As with proper posture, exercising has been proven to have immense benefits not only to those with diastasis recti, but also everyone out there. With that said, deep core exercising is one of the key ways to get rid of that frustrating baby pooch caused by diastasis recti. To be precise, you need to do more exercises that engage the transverse abdominis muscles as they usually offer support to the stretched out muscles, and as a result, enabling your core to rebuild itself.

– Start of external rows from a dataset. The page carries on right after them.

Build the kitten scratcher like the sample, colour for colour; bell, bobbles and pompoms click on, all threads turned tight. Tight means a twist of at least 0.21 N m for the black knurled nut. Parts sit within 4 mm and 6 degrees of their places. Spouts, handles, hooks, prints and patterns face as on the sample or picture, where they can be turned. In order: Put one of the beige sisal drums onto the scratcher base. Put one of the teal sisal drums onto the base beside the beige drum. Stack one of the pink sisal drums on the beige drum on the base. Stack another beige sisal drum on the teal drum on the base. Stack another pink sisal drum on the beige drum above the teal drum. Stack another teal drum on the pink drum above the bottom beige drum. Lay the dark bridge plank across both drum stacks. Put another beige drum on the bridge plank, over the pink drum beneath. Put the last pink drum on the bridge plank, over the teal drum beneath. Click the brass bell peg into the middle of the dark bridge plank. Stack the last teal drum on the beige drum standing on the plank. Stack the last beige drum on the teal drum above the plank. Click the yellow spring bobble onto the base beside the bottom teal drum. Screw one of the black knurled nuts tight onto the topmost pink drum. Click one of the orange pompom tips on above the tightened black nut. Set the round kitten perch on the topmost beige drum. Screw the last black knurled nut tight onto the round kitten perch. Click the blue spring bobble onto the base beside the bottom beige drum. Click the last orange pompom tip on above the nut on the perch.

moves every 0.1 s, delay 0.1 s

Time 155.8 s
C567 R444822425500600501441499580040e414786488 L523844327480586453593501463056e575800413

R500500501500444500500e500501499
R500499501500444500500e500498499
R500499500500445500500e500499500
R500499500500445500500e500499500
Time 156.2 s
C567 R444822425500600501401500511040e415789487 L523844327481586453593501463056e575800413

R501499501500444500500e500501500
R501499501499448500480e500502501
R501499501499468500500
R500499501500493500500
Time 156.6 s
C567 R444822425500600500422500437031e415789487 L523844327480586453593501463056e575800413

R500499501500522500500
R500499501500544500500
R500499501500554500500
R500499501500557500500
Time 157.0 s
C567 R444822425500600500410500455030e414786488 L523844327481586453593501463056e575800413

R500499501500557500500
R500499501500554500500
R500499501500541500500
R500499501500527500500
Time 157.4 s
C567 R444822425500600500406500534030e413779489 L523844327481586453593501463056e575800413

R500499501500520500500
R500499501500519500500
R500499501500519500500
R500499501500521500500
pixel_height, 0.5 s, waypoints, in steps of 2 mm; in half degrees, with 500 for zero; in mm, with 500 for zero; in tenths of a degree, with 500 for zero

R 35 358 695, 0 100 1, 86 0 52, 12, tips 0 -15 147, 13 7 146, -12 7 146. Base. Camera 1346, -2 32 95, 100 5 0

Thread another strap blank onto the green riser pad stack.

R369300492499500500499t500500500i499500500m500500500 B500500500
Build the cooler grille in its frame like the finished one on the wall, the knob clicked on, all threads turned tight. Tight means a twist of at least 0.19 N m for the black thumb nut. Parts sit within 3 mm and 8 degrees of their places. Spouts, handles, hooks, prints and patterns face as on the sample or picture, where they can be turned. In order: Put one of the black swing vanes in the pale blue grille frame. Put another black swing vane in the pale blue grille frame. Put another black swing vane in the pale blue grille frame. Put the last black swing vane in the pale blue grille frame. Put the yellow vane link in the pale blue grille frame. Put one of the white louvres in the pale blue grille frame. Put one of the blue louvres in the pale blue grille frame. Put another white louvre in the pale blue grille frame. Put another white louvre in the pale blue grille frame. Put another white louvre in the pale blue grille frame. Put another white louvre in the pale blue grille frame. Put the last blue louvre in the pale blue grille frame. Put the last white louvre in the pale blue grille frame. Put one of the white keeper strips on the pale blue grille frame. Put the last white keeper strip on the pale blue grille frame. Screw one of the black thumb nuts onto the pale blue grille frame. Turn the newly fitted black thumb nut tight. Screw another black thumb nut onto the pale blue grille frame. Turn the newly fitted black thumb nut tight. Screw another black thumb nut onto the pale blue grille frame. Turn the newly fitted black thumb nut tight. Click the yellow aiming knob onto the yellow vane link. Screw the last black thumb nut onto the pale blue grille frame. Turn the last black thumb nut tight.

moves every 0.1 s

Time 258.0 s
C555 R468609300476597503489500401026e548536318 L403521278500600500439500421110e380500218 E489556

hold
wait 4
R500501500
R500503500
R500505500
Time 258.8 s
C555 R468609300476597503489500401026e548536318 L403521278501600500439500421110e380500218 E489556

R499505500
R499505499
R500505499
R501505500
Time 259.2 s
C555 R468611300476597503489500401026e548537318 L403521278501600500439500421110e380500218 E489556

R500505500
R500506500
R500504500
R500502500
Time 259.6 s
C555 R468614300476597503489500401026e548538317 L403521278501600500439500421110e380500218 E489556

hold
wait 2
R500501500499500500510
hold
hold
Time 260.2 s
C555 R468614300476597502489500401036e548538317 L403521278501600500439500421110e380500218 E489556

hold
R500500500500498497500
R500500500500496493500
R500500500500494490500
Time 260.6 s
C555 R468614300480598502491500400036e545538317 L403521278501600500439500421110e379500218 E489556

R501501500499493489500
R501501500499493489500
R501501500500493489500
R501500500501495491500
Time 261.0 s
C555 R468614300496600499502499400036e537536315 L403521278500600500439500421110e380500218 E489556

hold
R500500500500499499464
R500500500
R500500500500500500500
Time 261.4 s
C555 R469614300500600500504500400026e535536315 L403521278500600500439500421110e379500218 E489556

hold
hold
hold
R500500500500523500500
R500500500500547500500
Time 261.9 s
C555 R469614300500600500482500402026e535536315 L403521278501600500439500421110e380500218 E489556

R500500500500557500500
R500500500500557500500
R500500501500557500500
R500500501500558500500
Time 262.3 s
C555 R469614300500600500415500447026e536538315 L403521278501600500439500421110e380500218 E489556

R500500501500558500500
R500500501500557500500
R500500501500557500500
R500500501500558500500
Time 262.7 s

While at it, also ensure you include workouts that help you regain strength in the diaphragm and pelvic areas and breathe in deeply as well. However, note, while it’s true diastasis recti causes a stubborn baby pooch, the key to exercising, in this case, is not to have a flat tummy, but to rebuild your muscles and eliminate the separation of muscles caused by the condition. Therefore, you should avoid any exercises that put a strain on your recti muscles or, rather, flat tummy exercises. You should instead do exercises that pull your belly in. Some of these include

  • Diaphragmatic breathing
  • C-curving
  • Standing push-ups
  • Side plank
  • Bridge pose
  • Double leg extension
  • Toe taps while lying on your back

3. Consider Using Medical Grade Diastasis Recti Splint

To further accelerate your healing process, consider using a medical-grade diastasis recti splint while exercising. It supports and, at the same time, compresses your lower-back abdomen, and as a result, reduces swelling caused by diastasis recti and supports the weak tissues. It is especially great if you’ve also been experiencing some of the diastasis recti symptoms such as poor posture and low back pain.

4. Know What to Avoid

There are certain things that you may unknowingly do that tend to worsen muscle separation. For instance, leaning forward while pushing a stroller tends to create extra pressure on your abdomen, and as a result, worsens diastasis recti. Using a front-loading baby carrier also has the same impact. Therefore, avoid activities which, even though simple, are strenuous or tend to create pressure on the abdomen as these motions cause further muscle separation.

It can be frustrating to have a baby-pooch that never goes away due to diastasis recti. However, this isn’t a permanent condition, and with the tips above, you can say goodbye to it.